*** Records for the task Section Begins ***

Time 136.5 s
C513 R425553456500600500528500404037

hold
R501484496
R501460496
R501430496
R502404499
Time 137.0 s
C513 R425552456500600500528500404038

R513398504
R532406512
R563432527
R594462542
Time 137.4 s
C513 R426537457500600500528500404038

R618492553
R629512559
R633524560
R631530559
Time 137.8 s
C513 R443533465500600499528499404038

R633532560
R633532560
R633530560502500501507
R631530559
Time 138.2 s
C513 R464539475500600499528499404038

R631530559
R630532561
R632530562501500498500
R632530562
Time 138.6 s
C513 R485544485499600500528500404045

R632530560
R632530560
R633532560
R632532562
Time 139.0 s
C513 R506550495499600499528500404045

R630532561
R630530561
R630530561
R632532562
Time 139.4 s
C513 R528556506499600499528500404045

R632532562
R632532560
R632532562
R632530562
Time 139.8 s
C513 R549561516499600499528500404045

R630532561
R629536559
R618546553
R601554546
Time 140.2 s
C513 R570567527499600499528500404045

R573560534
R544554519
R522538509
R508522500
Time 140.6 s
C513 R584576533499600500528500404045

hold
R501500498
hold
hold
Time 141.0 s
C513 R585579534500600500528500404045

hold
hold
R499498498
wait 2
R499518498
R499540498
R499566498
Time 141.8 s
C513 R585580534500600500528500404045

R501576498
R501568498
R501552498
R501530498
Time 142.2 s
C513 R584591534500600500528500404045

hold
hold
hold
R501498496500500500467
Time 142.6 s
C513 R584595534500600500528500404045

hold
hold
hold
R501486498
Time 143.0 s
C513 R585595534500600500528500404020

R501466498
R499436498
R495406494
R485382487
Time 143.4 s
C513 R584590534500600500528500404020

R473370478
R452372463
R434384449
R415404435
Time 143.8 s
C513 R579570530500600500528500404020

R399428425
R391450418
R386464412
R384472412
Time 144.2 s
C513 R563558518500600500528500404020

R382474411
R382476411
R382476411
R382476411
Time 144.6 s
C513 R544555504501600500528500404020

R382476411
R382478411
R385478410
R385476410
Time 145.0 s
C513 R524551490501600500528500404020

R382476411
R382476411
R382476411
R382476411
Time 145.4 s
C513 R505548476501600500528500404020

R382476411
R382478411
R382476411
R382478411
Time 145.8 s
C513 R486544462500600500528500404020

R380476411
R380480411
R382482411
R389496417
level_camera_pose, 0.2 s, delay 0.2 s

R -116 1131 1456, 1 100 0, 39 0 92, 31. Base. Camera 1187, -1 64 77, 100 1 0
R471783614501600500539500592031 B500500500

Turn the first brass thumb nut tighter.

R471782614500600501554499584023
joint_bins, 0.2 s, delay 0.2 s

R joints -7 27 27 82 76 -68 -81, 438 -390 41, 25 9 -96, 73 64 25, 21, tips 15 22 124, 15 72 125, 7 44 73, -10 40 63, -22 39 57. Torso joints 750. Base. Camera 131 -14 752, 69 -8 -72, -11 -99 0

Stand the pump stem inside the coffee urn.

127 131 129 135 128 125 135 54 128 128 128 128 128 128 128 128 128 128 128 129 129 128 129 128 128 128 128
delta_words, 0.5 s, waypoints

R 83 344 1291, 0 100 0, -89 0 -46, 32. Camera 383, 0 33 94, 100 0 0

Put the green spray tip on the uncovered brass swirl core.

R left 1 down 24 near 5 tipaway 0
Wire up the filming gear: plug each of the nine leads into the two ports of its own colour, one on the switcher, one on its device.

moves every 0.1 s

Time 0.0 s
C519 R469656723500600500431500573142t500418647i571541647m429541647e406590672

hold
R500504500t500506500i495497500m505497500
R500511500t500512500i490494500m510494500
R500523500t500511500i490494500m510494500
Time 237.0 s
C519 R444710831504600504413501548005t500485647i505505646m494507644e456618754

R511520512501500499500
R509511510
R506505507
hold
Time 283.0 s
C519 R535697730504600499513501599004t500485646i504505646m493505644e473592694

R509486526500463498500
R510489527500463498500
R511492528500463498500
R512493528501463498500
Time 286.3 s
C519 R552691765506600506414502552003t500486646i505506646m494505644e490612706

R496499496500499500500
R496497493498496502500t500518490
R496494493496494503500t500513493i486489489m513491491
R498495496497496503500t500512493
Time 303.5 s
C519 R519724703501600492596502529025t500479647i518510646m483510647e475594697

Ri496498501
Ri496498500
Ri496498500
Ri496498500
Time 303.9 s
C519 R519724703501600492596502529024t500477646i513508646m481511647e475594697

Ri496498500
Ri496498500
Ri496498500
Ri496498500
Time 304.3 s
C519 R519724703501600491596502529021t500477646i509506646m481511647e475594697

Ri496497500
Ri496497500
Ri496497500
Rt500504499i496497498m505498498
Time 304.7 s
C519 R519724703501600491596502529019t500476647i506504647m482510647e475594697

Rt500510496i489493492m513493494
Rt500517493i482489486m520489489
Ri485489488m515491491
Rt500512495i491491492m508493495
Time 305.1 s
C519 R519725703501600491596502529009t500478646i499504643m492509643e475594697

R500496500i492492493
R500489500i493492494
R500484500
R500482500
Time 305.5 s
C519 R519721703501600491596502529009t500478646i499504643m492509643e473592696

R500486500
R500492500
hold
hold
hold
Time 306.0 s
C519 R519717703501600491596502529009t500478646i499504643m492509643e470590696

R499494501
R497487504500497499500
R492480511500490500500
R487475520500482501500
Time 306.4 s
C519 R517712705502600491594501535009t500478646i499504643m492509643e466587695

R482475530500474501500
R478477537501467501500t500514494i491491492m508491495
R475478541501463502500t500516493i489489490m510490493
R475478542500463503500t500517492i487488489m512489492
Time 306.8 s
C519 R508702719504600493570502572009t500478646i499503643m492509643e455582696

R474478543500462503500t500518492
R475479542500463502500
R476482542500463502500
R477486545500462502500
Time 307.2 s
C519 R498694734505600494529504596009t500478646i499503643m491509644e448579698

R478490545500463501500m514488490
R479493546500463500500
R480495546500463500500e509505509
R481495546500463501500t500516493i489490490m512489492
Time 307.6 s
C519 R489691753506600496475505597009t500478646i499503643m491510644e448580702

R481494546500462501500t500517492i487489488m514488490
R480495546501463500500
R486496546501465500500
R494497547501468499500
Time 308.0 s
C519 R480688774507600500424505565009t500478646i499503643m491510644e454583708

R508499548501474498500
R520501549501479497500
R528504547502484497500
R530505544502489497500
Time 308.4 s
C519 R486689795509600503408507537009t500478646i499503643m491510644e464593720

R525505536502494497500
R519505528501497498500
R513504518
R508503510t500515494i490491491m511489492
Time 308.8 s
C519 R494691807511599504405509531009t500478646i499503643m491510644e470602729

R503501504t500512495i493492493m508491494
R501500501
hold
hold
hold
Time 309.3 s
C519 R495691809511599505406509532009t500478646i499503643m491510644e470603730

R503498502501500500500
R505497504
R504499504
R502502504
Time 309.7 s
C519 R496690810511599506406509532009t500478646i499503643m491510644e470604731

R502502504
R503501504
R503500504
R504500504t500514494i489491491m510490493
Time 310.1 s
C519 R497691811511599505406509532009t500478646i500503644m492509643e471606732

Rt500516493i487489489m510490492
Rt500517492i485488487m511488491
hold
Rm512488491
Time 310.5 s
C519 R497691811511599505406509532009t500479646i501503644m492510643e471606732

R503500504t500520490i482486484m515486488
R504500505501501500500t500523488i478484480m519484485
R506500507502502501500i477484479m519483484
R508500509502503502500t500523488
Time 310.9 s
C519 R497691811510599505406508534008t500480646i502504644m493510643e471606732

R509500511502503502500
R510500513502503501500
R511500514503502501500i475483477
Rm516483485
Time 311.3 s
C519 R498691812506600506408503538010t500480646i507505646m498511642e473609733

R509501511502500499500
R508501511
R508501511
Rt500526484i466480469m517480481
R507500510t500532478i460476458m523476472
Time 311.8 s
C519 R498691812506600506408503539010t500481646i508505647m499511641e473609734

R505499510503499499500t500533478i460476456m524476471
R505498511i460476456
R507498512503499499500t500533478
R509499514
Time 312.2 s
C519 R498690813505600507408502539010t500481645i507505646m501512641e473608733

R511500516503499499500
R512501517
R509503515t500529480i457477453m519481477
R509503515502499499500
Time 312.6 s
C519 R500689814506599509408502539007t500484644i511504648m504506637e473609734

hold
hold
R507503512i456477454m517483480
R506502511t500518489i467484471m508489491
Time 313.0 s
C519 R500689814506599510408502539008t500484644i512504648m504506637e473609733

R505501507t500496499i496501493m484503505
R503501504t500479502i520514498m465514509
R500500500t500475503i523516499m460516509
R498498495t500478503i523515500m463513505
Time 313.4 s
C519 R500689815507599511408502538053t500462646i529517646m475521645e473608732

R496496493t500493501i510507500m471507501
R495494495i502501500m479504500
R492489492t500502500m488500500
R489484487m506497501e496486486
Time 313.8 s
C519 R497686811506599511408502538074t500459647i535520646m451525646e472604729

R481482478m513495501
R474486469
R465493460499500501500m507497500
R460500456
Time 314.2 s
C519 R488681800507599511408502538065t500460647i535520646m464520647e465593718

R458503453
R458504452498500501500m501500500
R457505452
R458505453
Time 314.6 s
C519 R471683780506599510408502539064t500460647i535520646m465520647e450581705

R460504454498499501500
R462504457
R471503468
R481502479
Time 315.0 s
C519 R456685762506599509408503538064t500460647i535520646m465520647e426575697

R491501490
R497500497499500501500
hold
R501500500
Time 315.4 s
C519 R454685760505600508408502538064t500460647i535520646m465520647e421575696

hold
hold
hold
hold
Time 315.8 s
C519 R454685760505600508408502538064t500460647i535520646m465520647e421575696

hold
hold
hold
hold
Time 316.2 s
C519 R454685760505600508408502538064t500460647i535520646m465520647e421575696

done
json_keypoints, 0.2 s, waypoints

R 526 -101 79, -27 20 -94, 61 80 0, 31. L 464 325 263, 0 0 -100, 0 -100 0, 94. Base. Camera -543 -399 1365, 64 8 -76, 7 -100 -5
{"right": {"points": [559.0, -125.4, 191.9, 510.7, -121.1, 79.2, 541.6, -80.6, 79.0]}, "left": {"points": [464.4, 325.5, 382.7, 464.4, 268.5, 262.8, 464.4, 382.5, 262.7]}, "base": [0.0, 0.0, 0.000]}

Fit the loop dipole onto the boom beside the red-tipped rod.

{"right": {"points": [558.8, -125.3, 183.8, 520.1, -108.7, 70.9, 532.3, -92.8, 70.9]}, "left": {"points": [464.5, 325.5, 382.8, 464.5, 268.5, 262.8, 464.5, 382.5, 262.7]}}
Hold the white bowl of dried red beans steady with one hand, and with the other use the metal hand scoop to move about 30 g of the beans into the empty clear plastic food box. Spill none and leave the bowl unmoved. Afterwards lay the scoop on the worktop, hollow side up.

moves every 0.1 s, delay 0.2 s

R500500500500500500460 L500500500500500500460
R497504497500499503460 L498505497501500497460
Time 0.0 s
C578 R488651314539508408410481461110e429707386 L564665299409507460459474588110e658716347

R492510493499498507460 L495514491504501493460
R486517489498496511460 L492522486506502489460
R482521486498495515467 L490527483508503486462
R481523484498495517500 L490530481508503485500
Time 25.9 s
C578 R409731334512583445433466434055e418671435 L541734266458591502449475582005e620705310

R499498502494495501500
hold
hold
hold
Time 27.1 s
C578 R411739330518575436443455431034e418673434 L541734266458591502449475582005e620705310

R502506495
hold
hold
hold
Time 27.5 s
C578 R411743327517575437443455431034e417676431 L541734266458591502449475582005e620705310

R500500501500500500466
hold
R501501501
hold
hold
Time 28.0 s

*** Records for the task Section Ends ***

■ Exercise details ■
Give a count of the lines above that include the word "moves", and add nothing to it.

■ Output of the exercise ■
2